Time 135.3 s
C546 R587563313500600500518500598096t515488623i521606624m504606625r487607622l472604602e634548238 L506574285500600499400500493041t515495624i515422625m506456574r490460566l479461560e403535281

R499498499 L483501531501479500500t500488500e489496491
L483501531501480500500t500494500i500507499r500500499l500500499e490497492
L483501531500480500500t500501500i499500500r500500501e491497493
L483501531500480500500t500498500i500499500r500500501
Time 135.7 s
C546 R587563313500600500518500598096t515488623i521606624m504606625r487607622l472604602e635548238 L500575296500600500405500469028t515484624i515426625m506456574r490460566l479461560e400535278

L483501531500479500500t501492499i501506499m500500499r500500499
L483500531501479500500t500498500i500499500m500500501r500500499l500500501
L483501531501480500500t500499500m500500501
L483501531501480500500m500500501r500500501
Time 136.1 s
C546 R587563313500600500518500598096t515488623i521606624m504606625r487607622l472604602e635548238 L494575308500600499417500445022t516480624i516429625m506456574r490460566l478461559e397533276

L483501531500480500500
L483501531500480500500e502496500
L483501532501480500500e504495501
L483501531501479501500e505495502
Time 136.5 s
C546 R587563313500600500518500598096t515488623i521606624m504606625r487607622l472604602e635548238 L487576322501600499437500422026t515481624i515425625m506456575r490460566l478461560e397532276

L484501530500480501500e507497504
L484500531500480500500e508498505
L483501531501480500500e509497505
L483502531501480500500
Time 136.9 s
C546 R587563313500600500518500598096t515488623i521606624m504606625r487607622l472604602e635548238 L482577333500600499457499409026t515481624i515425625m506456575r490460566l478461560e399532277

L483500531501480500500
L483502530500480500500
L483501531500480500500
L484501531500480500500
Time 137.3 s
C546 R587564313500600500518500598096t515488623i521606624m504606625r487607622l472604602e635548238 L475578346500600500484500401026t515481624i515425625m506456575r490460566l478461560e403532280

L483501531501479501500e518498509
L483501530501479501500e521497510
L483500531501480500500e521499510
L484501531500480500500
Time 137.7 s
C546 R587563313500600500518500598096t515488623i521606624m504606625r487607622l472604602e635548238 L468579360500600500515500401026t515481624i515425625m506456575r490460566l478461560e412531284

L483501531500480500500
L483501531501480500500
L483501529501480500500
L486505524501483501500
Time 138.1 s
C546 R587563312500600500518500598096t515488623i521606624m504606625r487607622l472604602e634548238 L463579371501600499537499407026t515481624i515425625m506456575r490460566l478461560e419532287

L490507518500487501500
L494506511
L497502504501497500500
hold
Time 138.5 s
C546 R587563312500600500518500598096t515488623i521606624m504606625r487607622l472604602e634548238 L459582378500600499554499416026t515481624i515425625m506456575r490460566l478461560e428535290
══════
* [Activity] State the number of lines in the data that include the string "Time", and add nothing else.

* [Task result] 9